「ブックカバー・チャレンジ」のニュータウン版、本日は『日本のニュータウン開発』(1984年 都市文化社、住田昌二編著)です。サブタイトルに『千里ニュータウンの地域計画学的研究』とあるように、中身はほぼ千里の総括がメイン。1984年という発刊のタイミングがポイントで、この本は千里開発の反省に切り込みつつ、「ルーチン化」して全国に広がりつつあった後続ニュータウンの計画に警鐘を鳴らす、両にらみの狙いが込められています。

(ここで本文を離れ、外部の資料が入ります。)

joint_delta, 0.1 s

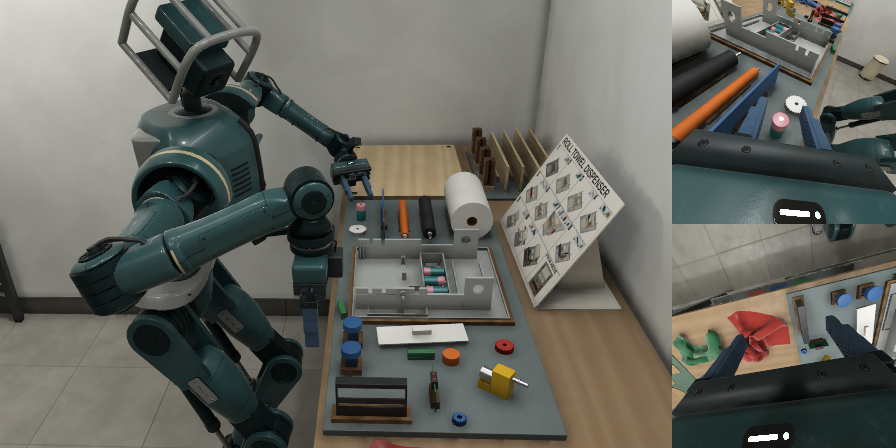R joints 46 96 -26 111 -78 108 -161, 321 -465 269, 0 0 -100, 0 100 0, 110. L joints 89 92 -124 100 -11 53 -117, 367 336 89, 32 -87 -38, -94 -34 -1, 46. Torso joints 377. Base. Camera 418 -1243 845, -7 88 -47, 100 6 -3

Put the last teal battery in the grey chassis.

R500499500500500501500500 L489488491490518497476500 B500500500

千里ニュータウンは「まちびらき」から22年。開発の興奮は過ぎ去り、まだ「オールドタウン」とも言われていず、日本経済は泣きたくなるほど好調で、まだバブルの狂躁にも至っていない、「安定巡航」の時期でした。そして日本中では「量の時代は過ぎた。これからは質の時代だ、個性化だ」と言われつつ、ニュータウンの建設がまだ活発に続いていました。昭和最後の栄光期だったと言ってもいいでしょう。
そこに(千里ニュータウン開発に関わった当事者たちの自省もこめて)、思いきり「あれでよかったのか?」と検証を加えた一冊です。

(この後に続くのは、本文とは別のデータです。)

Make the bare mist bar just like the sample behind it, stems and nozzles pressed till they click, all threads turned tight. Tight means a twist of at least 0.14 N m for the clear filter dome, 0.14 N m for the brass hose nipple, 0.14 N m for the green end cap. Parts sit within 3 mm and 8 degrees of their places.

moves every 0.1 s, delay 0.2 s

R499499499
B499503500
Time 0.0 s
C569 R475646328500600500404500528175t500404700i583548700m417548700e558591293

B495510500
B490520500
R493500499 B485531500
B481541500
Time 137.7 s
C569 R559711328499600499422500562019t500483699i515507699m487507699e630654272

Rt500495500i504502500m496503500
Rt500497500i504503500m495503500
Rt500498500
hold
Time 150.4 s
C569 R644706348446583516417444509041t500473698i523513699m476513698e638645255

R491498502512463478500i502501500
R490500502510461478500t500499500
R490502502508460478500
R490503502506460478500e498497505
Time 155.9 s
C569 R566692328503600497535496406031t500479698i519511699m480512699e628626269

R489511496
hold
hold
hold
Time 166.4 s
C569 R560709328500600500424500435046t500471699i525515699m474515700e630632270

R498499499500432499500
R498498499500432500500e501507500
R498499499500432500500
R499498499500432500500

当事者たちも交えての検証だけに、その指摘は36年後の今読んでもリアルで鋭いです。その反省は、計画だけでなく、その後の運営・財政にも及んでいます。大阪府と地元2市との関係は、どうあるべきだったのか?「千里市」を独立させるべきだったのか?ニュータウンを既存地元市に「とけこませる」ことなど、可能だったのか?永続的な担い手となる住民の声に、バトンはちゃんと渡せているのか?いったい誰が、この巨大なコミュニティを運営していくのか?
千里はすっかり成功事例として認識され、ブランド化され、後続の計画者の間には「千里信仰」すら生みましたが、当事者にとっては十分な検証もなされないまま「千里方式」としてつぎつぎにニュータウンが広がっていったことには「あせり」も感じたのだと思います。同じ計画者で、同じやり方を踏襲した泉北さえ、千里と同じようにいっていないことは、この本の中でもすでに指摘されています。本当にこれでいいのか?
興味深いことは、この約20年後に活発化する「再生論議」の中で出てくる視点が、この時点で一通り出ていることです。
旧著なので入手手段はネットなどに限られますが、千里近辺の図書館、千里ニュータウン情報館などでは揃えているところが多いでしょう。